Permafrost samples were obtained in Siberia, Canada, and Alaska. Much of the preserved vegetation was in the form of roots and other plant parts that once grew on the surface where extinct large mammals walked. DNA extracted from the frozen plant material was sequenced, then compared to that of modern day related northern herbaceous plants and museum specimens. Plants older than 10,000 years were found to be mostly forbs. Stomach contents from frozen carcasses of extinct mammals, and preserved animal droppings, recovered from permafrost, showed that the animals had a preference for forbs.
Professor Dale Guthrie, at the University of Alaska-Fairbanks, explained the significance of the discovery in a University of Southampton web page about this study.
Large amounts of forbs growing are not usually found in modern ecosystems that are dominated by large grazing animals such as bison. Ecologists studying the ancient ecosystem speculate under ice-age conditions, the grazing animals were part of a positive cycle in which their droppings fertilized the soil and enabled the forbs to flourish. At the end of the ice age, conditions changed dramatically, becoming warmer and wetter. These conditions no longer favoured the mammal-forb relationship, and other types of plant (such as woody shrubs and trees) began to dominate the landscape. This shift likely had serious consequences for the animals and may have contributed to the large number of extinctions that happened at the end of the ice age.
A video by one of the scientists in this study, Per Möller of Lund University in Sweden, describing the project.
Professor Eske Willerslev, an ancient DNA researcher at the Natural History Museum of Denmark, commented in another press release,
We knew from our previous work that climate was driving fluctuations of the megafauna populations, but not how. Now we know that the loss of protein-rich forbs was likely a key player in the loss of the ice age megafauna. Interestingly one can also see our results in the perspective of the present climate changes. Maybe we get a hold on the greenhouse gases in the future. But don’t expect the good old well-known vegetation to come back when it becomes cooler again after the global warming. It is not given that the ‘old’ ecosystems will re-establish themselves to the same extent as before the warming. It’s not only climate that drives vegetation changes, but also the history of the vegetation itself and the mammals consuming it.
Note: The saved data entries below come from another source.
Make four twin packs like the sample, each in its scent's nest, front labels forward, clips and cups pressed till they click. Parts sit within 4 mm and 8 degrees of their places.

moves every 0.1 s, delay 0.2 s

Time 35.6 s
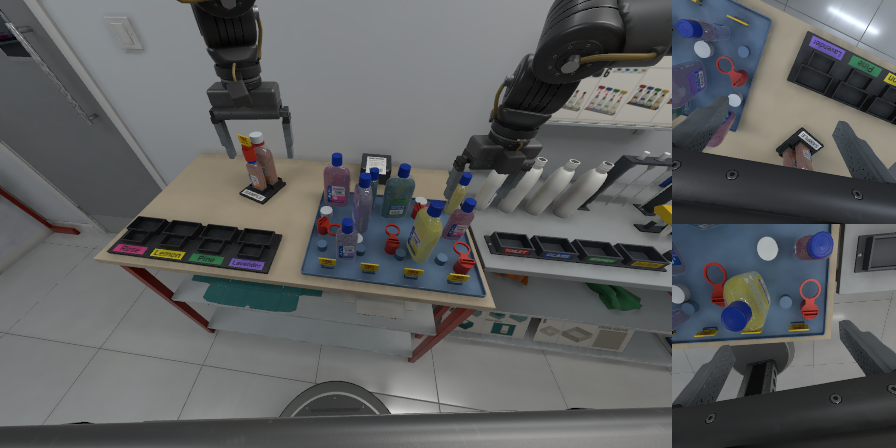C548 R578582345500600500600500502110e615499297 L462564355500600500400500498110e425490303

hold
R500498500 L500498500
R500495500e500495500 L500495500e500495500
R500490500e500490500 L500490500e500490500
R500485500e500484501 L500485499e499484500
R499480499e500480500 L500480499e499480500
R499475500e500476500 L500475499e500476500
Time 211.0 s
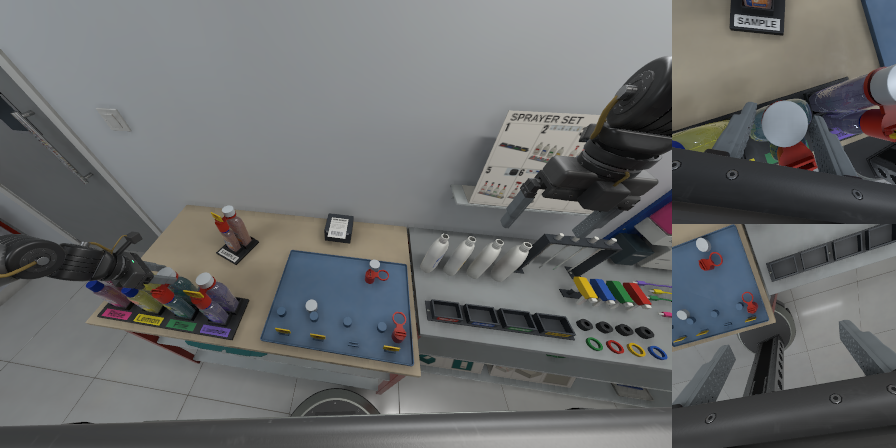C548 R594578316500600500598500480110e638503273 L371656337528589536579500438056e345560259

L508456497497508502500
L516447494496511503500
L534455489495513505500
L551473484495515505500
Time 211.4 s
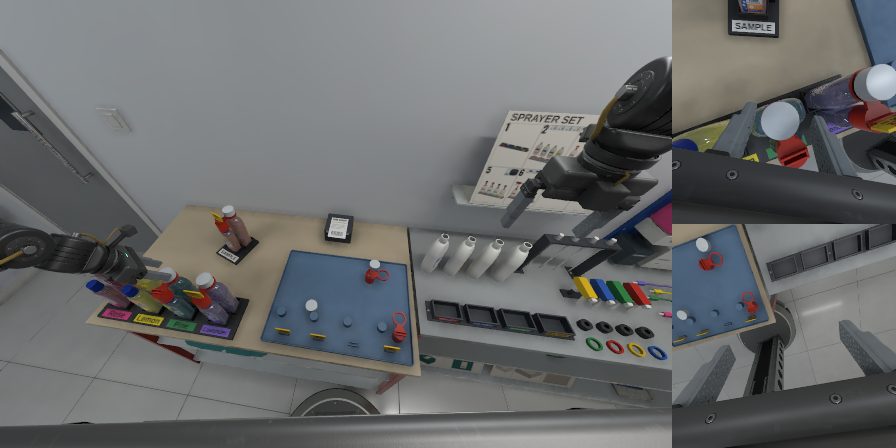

New research has revealed that ancient Arctic land flora, as far as 50,000 years ago, was not just grassland, but predominantly herbaceous flowering plants that served as protein-rich food for large mammals. Twenty-five thousand to 15,000 years ago, much of this region was covered in ice, causing a major decline in the diversity of herbaceous flowering plants. The large mammals continued to survive, just barely, in some ice-free areas. But at the end of the last Ice Age, the changing climate reshaped the Arctic land vegetation ensemble — herbaceous plants did not re-establish in their former habitats, and were mostly replaced by grasses. Scientists suggest that the less nutritious grasses could not sustain the large mammals, resulting in their extinction about 10,000 years ago. These findings, by an international team of scientists, were published on February 05, 2014, in the journal Nature.